15 February 2020

After the End of the 'Pink Tide,' What’s Next for South America?


Earlier this year, it seemed as if the “pink tide” of leftist governments that swept across Latin America in the early 2000s had all but retreated. The wave of conservative governments that replaced them owed their rise in part to the region’s economic difficulties following the end of the commodities boom of the first decade of the 21st century. But they also took advantage of the failure by many of the leftist leaders to translate that economic boom into sustainable advances for the lower and middle classes. The election of Jair Bolsonaro in Brazil in 2018, after a campaign spent vilifying women as well as marginalized and indigenous communities, was a particular blow to the region’s progressives.

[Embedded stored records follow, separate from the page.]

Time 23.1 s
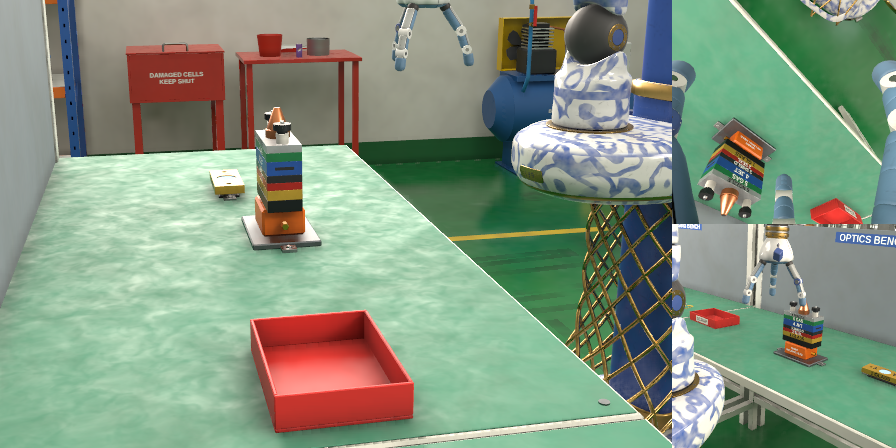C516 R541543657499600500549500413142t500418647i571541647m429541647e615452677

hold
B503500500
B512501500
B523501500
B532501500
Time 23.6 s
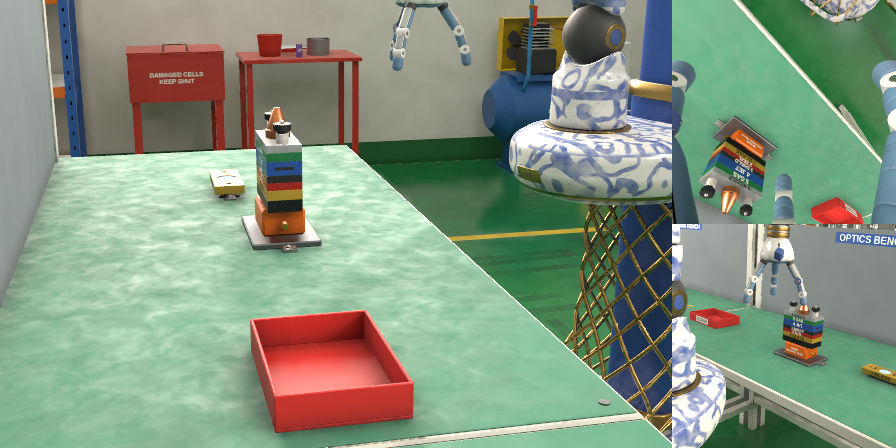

More recently, the South American left has shown signs of a revival. Argentina’s center-left Peronist candidate, Alberto Fernandez, ousted the market-friendly incumbent, Mauricio Macri, in that country’s presidential election in October. Macri had won office in 2015 pledging to remedy the economic missteps of his Peronist predecessor, but his austerity measures and heavy borrowing triggered an economic crisis that cost him the presidency. And massive protests in Ecuador and Chile forced the governments in those countries to backtrack on austerity measures, calling into question in the case of Chile the country’s longstanding neoliberal economic model.


Nevertheless, the fall in early November of Bolivian President Evo Morales after a disputed election left Venezuela’s regime as the last survivor of South America’s earlier leftist transformation. But the Bolivarian revolution that began under former President Hugo Chavez has transformed into an economic and humanitarian disaster under his successor, Nicolas Maduro. Maduro managed to eke out reelection in 2018 amid complaints of voting irregularities. Now much of the region, with Washington’s backing, has coalesced around an effort to push him from office by supporting what some skeptics have called an attempted coup.

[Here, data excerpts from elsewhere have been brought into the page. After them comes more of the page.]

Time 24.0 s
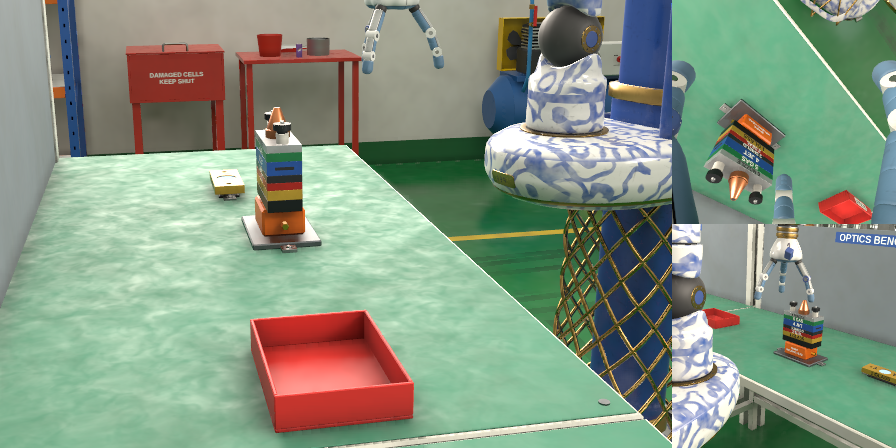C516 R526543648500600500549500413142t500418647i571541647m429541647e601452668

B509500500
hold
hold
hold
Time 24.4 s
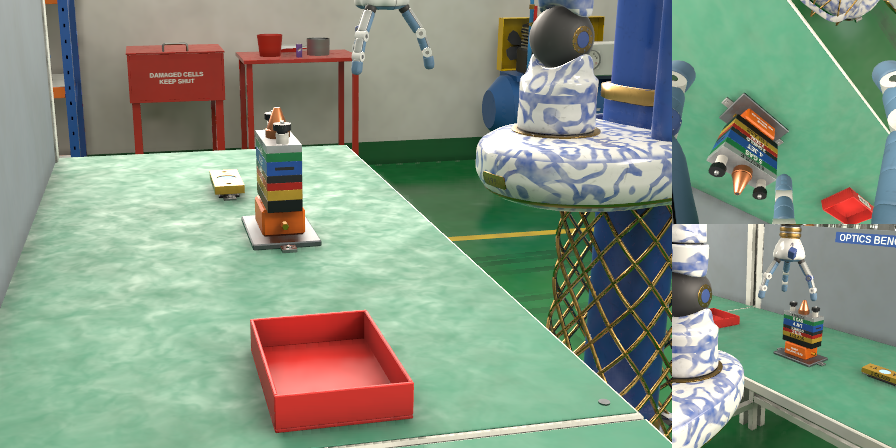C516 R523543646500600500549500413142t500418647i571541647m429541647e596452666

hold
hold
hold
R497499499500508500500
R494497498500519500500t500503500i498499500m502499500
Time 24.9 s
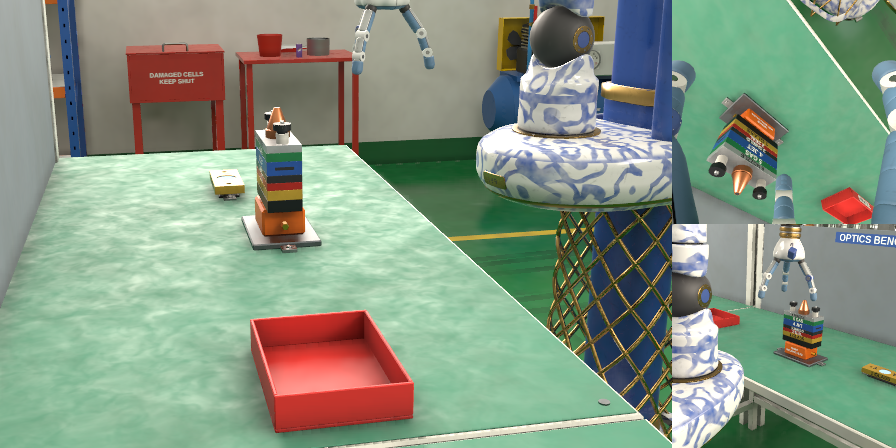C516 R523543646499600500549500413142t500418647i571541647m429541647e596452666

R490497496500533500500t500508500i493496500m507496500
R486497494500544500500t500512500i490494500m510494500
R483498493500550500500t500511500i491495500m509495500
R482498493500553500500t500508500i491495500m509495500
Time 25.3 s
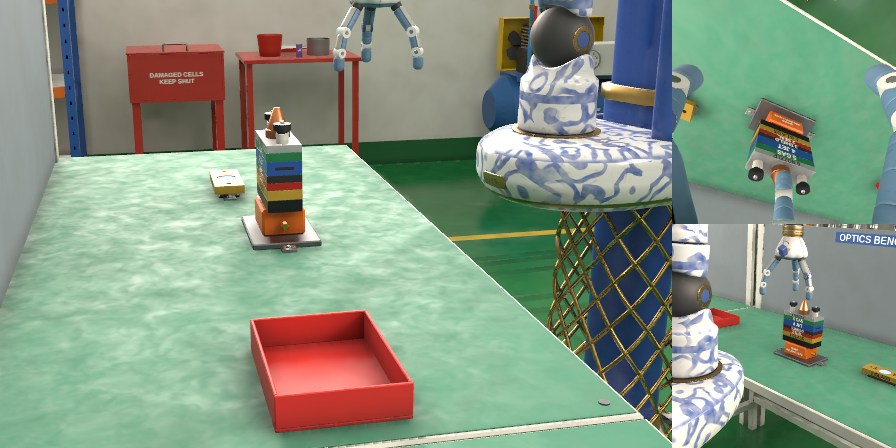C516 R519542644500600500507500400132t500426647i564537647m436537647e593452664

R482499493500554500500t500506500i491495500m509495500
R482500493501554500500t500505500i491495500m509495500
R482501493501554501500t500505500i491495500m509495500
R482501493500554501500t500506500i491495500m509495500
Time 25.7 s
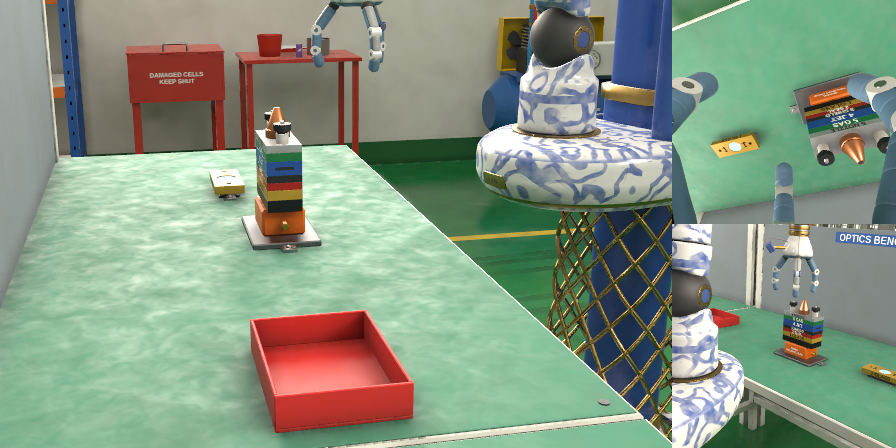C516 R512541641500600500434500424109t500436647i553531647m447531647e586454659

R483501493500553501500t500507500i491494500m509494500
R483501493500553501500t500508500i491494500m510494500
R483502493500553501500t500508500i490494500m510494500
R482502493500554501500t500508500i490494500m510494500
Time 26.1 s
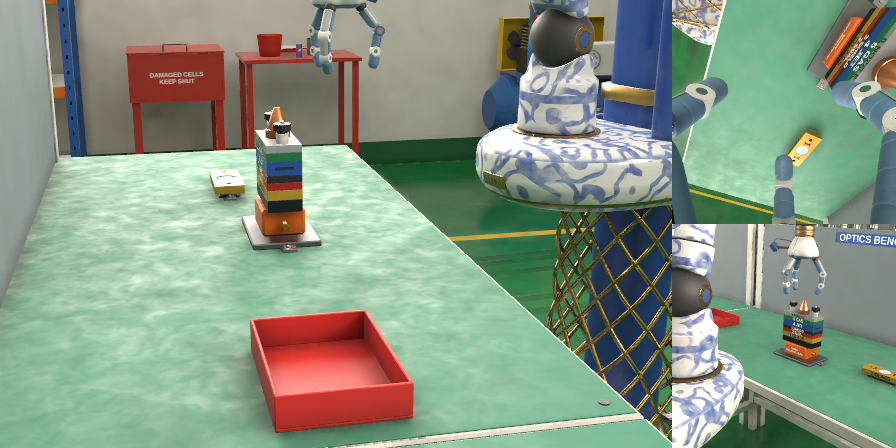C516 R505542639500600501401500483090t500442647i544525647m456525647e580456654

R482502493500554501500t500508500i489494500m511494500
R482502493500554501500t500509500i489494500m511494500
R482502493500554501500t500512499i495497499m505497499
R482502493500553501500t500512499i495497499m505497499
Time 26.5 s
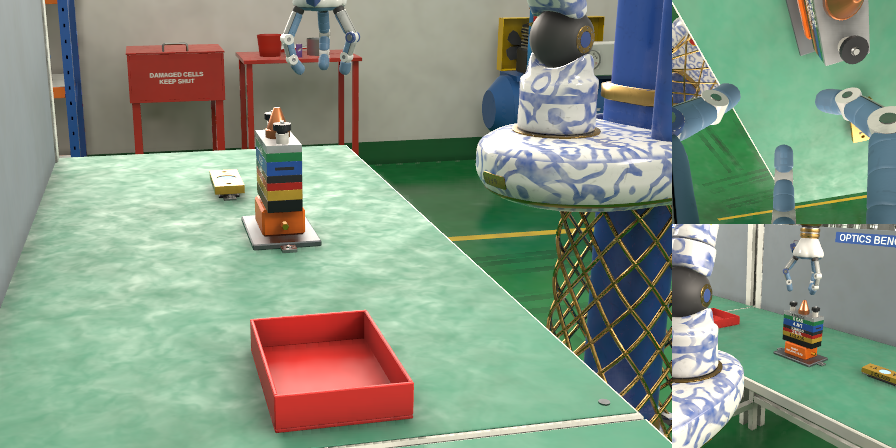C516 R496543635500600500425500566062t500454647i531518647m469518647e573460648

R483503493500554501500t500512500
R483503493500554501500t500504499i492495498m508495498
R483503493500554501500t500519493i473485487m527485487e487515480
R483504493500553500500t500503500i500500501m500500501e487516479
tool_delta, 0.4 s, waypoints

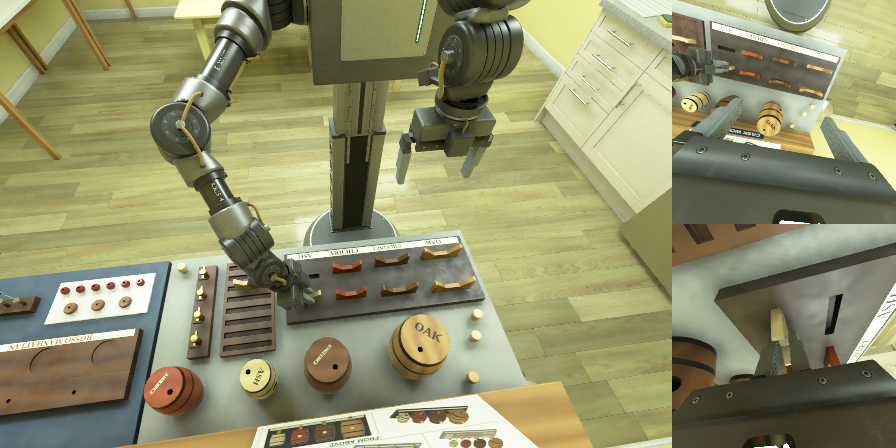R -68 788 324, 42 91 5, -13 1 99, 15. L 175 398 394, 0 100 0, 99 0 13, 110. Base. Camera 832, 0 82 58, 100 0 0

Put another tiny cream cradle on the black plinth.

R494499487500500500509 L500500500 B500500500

Major advances in the region are also in danger. Colombia’s fragile peace process is at risk of falling apart after President Ivan Duque dragged out the establishment of a tribunal to judge and punish war crimes. Meanwhile, the illicit drug trade across the region is booming, as is organized crime, even as corruption continues to flourish.

That has not stemmed efforts by Russia and China to deepen trade ties with countries across the region, though. America, threatened by Moscow and Beijing’s newfound interest, has accused the other global powers of propping up corrupt governments and is taking steps to shore up its own partnerships in South America.